Structured data still has to carry it
Having the language isn't enough if it's trapped in unstructured review text nobody's attributing back to the product record. Schema.org's Review and AggregateRating types exist so this content is machine-readable, and current guidance is unambiguous that Product rich results essentially require review or rating markup alongside price and availability (Google Search Central). Structured data is also increasingly framed as the mechanism behind AI Overview and answer-engine citations generally, not just search snippets (Search Engine Land).
So the pipeline that matters looks like this:
- Reviews, Q&A, and support interactions get mined for recurring use-case, compatibility, and limitation language.
- That language gets converted into structured attributes — use case, compatible-with, fit note, common concern — attached to the actual product record, not left as freeform review copy.
- The structured version gets scored for confidence: a use-case mentioned by dozens of reviewers is a stronger signal than one throwaway comment, and the system should say so rather than treating every review sentence as equally reliable.
- It ships through the feed and PDP in a form both a shopper and an answer engine can parse.
Skip step 2 and you have a wall of reviews that humans might skim and machines mostly can't use. Skip step 3 and you risk turning one outlier's complaint into an authoritative-sounding attribute.
The enrichment problem, not a moderation problem
Most teams already collect reviews and Q&A. Almost none of them turn that content into structured product attributes at catalog scale, because doing it by hand — reading review threads SKU by SKU and hand-coding use-case tags — doesn't scale past a few hundred products, let alone tens of thousands. It's the same math as manual spec-sheet enrichment, which typically runs 30-45 minutes per SKU when someone has to read a source document and populate fields by hand; voice-of-customer mining at that pace across a real catalog simply doesn't happen, so the signal sits there unused.
This is squarely enrichment work, not a new system to buy.
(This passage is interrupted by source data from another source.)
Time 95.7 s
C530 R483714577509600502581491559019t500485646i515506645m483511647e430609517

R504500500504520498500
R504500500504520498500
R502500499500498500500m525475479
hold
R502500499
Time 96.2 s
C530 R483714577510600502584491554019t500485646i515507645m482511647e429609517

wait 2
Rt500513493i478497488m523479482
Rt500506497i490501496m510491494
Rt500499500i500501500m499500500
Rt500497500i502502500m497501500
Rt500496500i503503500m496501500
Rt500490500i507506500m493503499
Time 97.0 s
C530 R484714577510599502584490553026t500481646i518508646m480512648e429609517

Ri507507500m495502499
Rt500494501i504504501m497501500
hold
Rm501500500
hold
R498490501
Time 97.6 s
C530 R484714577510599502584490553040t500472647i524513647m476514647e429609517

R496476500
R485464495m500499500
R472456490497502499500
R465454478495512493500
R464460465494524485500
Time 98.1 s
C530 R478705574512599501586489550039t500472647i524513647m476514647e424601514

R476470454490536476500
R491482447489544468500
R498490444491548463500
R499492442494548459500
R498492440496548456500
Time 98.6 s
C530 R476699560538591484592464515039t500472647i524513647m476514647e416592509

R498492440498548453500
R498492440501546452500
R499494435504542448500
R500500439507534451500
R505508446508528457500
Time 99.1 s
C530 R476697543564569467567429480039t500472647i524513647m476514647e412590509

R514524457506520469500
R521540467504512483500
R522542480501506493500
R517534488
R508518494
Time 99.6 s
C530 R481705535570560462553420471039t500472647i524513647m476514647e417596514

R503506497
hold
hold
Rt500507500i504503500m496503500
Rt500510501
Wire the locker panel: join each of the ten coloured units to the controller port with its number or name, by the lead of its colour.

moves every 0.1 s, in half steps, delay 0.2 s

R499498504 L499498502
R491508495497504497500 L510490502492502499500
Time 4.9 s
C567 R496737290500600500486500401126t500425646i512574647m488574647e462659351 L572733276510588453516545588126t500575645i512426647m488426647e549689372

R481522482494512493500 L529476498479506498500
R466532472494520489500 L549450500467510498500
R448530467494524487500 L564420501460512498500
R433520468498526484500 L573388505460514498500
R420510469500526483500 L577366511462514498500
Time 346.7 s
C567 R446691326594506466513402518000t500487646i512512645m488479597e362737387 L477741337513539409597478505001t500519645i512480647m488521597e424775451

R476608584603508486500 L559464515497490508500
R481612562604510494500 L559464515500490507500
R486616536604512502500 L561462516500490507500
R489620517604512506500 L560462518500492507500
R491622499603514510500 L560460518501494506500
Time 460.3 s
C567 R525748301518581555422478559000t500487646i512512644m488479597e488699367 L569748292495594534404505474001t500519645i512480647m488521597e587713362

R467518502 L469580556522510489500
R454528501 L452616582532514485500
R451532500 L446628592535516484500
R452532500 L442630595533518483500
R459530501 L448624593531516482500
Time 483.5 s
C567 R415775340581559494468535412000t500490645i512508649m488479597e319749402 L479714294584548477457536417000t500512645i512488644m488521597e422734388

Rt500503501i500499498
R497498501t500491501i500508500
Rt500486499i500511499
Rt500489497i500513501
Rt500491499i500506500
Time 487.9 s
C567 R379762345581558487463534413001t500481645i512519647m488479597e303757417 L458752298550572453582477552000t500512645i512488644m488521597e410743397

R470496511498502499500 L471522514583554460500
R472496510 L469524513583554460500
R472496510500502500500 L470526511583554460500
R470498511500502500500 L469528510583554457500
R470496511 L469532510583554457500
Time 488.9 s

Your PIM stores the data — Akeneo, Salsify, inriver, Stibo, Syndigo, Pimcore, Informatica, or nothing at all if you're still working from a flat file. Anglera does the work: pulling structured, quality-scored use-case and compatibility attributes out of review and Q&A content and attaching them to the product record your channels already read from, live in a few weeks rather than a multi-year integration. It's additive to whatever you already run, and it extracts and scores what buyers actually said rather than inventing language that sounds plausible. The spec sheet still tells you what the product is. The voice-of-customer layer is what tells a buyer, and increasingly an AI agent doing the shopping for them, what it's actually for.